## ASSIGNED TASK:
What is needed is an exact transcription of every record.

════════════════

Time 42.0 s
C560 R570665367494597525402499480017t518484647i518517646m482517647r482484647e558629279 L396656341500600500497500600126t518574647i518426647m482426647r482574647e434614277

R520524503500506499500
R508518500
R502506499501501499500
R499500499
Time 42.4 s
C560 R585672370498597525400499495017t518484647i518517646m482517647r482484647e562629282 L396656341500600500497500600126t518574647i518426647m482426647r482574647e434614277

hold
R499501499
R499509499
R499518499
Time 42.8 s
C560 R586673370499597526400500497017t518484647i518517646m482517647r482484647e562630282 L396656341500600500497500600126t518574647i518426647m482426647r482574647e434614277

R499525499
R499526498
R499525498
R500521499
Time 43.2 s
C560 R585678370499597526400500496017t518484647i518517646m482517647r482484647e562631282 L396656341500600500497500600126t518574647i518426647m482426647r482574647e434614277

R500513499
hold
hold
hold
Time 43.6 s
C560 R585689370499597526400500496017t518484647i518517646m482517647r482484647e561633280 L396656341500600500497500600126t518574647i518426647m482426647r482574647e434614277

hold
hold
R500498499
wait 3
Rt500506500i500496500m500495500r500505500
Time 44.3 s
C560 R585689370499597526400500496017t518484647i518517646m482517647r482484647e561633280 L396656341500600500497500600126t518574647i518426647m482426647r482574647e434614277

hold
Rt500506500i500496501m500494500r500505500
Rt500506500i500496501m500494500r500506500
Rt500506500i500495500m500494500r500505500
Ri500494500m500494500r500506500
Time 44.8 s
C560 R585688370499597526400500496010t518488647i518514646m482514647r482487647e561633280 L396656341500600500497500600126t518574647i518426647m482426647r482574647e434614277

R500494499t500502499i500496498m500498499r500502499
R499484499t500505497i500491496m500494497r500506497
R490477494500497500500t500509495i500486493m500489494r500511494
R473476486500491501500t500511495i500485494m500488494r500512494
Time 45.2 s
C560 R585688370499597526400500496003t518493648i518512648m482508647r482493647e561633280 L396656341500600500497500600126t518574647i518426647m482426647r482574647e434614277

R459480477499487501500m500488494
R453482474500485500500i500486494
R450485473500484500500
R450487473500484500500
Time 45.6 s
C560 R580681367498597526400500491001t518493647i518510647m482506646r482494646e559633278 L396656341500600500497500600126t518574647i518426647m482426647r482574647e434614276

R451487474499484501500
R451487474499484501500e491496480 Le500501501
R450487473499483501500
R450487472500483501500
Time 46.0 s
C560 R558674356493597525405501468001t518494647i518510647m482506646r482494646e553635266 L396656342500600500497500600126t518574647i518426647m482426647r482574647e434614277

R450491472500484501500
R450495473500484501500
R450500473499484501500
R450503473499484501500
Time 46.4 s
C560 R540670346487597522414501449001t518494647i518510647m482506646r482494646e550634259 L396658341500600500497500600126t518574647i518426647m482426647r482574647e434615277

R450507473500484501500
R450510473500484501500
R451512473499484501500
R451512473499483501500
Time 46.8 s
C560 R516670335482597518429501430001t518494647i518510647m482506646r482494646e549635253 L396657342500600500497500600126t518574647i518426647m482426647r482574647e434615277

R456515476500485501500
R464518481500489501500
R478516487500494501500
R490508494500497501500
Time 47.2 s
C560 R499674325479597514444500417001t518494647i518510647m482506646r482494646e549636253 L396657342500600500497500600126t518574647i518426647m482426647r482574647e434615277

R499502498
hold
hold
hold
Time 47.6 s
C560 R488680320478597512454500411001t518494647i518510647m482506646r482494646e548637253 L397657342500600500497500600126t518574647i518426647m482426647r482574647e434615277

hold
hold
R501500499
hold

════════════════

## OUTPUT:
Time 42.0 s
C560 R570665367494597525402499480017t518484647i518517646m482517647r482484647e558629279 L396656341500600500497500600126t518574647i518426647m482426647r482574647e434614277

R520524503500506499500
R508518500
R502506499501501499500
R499500499
Time 42.4 s
C560 R585672370498597525400499495017t518484647i518517646m482517647r482484647e562629282 L396656341500600500497500600126t518574647i518426647m482426647r482574647e434614277

hold
R499501499
R499509499
R499518499
Time 42.8 s
C560 R586673370499597526400500497017t518484647i518517646m482517647r482484647e562630282 L396656341500600500497500600126t518574647i518426647m482426647r482574647e434614277

R499525499
R499526498
R499525498
R500521499
Time 43.2 s
C560 R585678370499597526400500496017t518484647i518517646m482517647r482484647e562631282 L396656341500600500497500600126t518574647i518426647m482426647r482574647e434614277

R500513499
hold
hold
hold
Time 43.6 s
C560 R585689370499597526400500496017t518484647i518517646m482517647r482484647e561633280 L396656341500600500497500600126t518574647i518426647m482426647r482574647e434614277

hold
hold
R500498499
wait 3
Rt500506500i500496500m500495500r500505500
Time 44.3 s
C560 R585689370499597526400500496017t518484647i518517646m482517647r482484647e561633280 L396656341500600500497500600126t518574647i518426647m482426647r482574647e434614277

hold
Rt500506500i500496501m500494500r500505500
Rt500506500i500496501m500494500r500506500
Rt500506500i500495500m500494500r500505500
Ri500494500m500494500r500506500
Time 44.8 s
C560 R585688370499597526400500496010t518488647i518514646m482514647r482487647e561633280 L396656341500600500497500600126t518574647i518426647m482426647r482574647e434614277

R500494499t500502499i500496498m500498499r500502499
R499484499t500505497i500491496m500494497r500506497
R490477494500497500500t500509495i500486493m500489494r500511494
R473476486500491501500t500511495i500485494m500488494r500512494
Time 45.2 s
C560 R585688370499597526400500496003t518493648i518512648m482508647r482493647e561633280 L396656341500600500497500600126t518574647i518426647m482426647r482574647e434614277

R459480477499487501500m500488494
R453482474500485500500i500486494
R450485473500484500500
R450487473500484500500
Time 45.6 s
C560 R580681367498597526400500491001t518493647i518510647m482506646r482494646e559633278 L396656341500600500497500600126t518574647i518426647m482426647r482574647e434614276

R451487474499484501500
R451487474499484501500e491496480 Le500501501
R450487473499483501500
R450487472500483501500
Time 46.0 s
C560 R558674356493597525405501468001t518494647i518510647m482506646r482494646e553635266 L396656342500600500497500600126t518574647i518426647m482426647r482574647e434614277

R450491472500484501500
R450495473500484501500
R450500473499484501500
R450503473499484501500
Time 46.4 s
C560 R540670346487597522414501449001t518494647i518510647m482506646r482494646e550634259 L396658341500600500497500600126t518574647i518426647m482426647r482574647e434615277

R450507473500484501500
R450510473500484501500
R451512473499484501500
R451512473499483501500
Time 46.8 s
C560 R516670335482597518429501430001t518494647i518510647m482506646r482494646e549635253 L396657342500600500497500600126t518574647i518426647m482426647r482574647e434615277

R456515476500485501500
R464518481500489501500
R478516487500494501500
R490508494500497501500
Time 47.2 s
C560 R499674325479597514444500417001t518494647i518510647m482506646r482494646e549636253 L396657342500600500497500600126t518574647i518426647m482426647r482574647e434615277

R499502498
hold
hold
hold
Time 47.6 s
C560 R488680320478597512454500411001t518494647i518510647m482506646r482494646e548637253 L397657342500600500497500600126t518574647i518426647m482426647r482574647e434615277

hold
hold
R501500499
hold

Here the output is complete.